L’open-data, avantages et inconvénients (en Grande-Bretagne)

Fluvastatine

Inutile de préciser que ce billet ne concerne pas la France puisque l’open data des données médicales ne semble pas être à l’ordre du jour dans l’Hexagone, probablement en raison de l’opposition de l’ordre des médecins, fâcheuse réminiscence des sombres heures fachisto-communistes du régime de Vichy, bref, je ne veux pas lasser mes lecteurs sur ce sujet. Il s’agit de la Grande-Bretagne avec son institution NICE, acronyme d’un organisme étatique (il y en a aussi en GB) qu’on désignerait en France sous le nom d’Institut Nationale de l’Excellence des Soins de Santé. NICE a pour but de faire parvenir électroniquement des directives au corps médical pour la prévention ou le traitement de telle ou telle pathologie et ces directives sont mises à jour périodiquement, environ tous les 5 ans. Le dernier projet de directive concerne le cholestérol ou pour être plus précis la version intermédiaire du document qui est libre d’accès et peut à tout moment être modifié avant sa version définitive qui tiendra compte des remarques et commentaires du corps médical. Il s’agit des thérapies de modification des lipides pour la prévention des accidents cardiovasculaires. Vous avez bien lu comme moi et il n’est pas difficile de comprendre qu’il s’agit de l’usage raisonné des statines.
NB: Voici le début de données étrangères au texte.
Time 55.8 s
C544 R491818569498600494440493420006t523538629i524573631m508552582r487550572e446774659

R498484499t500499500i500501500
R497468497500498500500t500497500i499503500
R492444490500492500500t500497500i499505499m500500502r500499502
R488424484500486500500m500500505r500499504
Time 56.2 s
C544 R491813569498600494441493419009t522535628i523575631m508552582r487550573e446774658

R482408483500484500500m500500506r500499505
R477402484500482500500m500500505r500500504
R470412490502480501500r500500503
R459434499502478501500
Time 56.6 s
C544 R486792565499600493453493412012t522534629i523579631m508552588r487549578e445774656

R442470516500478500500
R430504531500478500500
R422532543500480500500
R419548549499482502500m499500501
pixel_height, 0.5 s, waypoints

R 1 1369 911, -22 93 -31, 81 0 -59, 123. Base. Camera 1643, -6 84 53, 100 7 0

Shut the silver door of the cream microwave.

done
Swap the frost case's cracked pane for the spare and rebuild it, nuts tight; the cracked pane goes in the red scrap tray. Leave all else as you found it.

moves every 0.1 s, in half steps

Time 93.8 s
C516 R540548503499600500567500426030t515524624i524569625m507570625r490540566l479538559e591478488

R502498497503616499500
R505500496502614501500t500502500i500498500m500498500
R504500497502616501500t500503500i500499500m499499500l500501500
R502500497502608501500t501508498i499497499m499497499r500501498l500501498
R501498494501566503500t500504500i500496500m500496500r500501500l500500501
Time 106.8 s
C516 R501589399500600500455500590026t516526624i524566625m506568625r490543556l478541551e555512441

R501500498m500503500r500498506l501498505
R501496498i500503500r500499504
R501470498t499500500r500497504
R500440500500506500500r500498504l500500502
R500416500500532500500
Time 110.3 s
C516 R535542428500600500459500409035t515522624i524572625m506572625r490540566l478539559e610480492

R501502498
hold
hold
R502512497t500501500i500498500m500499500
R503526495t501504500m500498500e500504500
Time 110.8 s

J’ai disserté à plusieurs reprises dans mon blog des statines et il est facile de retrouver tous les billets sur ce sujet en entrant statine dans la fenêtre « recherche ». Je ne reparlerai pas ici de ce que je pense de ces médicaments mais de la démarche de NICE qui est exemplaire de ce que l’on peut et ne pas faire avec l’open-data médical. Le gouvernement anglais par le truchement de NICE s’attaque aux dépenses de santé moins élevées qu’en France mais la chasse aux économies est mieux organisée outre-Manche et la prévention permet de réaliser des économies substantielles. Pour les maladies cardiovasculaires, troisième cause de mortalité en GB, il n’y a qu’à prescrire des statines et éventuellement donner des conseils pour améliorer un peu son style de vie, moins manger, moins fumer et picoler, faire un peu d’exercice et manger cinq fruits et cinq légumes par jour, la litanie habituelle.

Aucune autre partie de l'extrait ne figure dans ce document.